Ya estaba hecho, ahora él ya no volvería con ella. Ya no volvería a su vida.
Mercedes se rompió por completo al ver su reacción. Debía mantenerse firme con sus palabras pero no pudo evitar derramar una lágrima al ver como detenía su avance hacia ella.
Una lágrima que siguió a otra, y luego a otra.
La chica las secó con rabia, odiándose a si misma por no ser fuerte, odiándose por no poder mantenerse fría delante de él. Detestándose por todo el daño que le estaba haciendo.
- No te creo, Mercedes. ¿A que viene todo esto? Ni siquiera sé qué es lo que pasa.
Y no lo sabía, pero lo averiguaría. Sam no pensaba darse por vencido. Ella era lo mejor que tenía en su vida. Y no estaba dispuesto a dejarla escapar.
- He conocido a Debbie. ¿Por qué no me hablaste de ella?
Así que era eso. ¡Mercedes estaba celosa! Pero... no tenía sentido. Había conocido ese mismo día a Debbie, ¿por qué había reaccionado así el domingo? ¡No tenía ningún sentido!
- ¡Quiero que te vayas, Sam! ¡Aléjate de mi vida y no vuelvas! – le gritó, empujándolo nuevamente al ver que él no había respondido a su pregunta.

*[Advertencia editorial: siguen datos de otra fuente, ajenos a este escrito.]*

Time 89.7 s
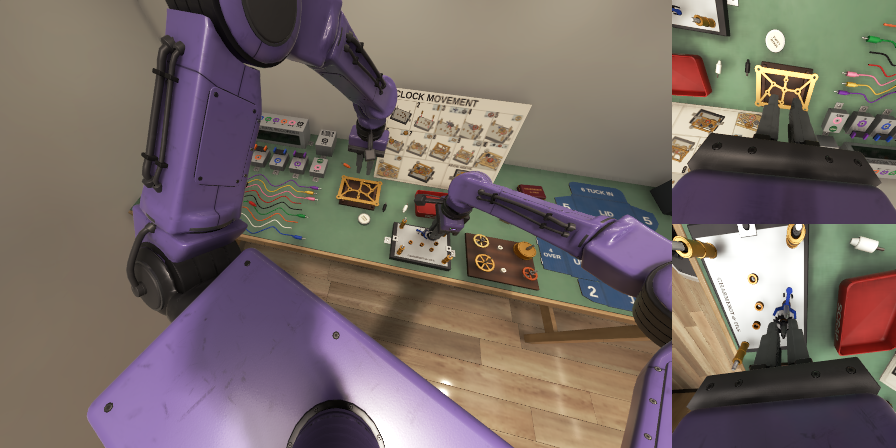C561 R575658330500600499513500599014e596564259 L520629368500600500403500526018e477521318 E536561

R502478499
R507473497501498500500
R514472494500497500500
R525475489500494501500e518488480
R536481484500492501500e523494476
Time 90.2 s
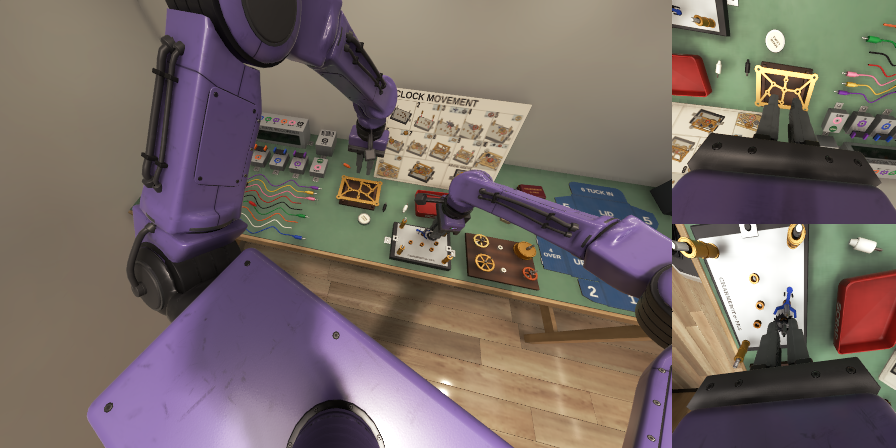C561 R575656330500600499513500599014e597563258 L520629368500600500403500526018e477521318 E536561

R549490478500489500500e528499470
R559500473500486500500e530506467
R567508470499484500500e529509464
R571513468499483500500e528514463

Sam recibió los empujones de ella, deteniéndola y agarrando sus brazos y sus manos que trataban de golpearlo.
- ¡Mercy! ¡No me hagas esto! No otra vez – Su voz sonó como un lamento mientras sus brazos se cerraban y la encarcelaban en él.
Ella, cansada, reposó su cabeza en su pecho durante un segundo, oliendo su perfume por última vez. Sintiéndose presa y segura al mismo tiempo entre sus brazos. Sintiendo que debía separarse de él o jamás lo conseguiría, y sabiendo que a pesar de conseguirlo, jamás podría olvidarlo.
- Sam, aléjate de mi por favor – le suplicó la chica, notando como él se inclinaba para dejar un beso en su pelo mientras la abrazaba más fuerte – Aléjate...
Pero no quería alejarlo, no quería. Esa sería la última vez para los dos, y no quería alejarse de él. ¿Por qué todo tenía que ser tan difícil?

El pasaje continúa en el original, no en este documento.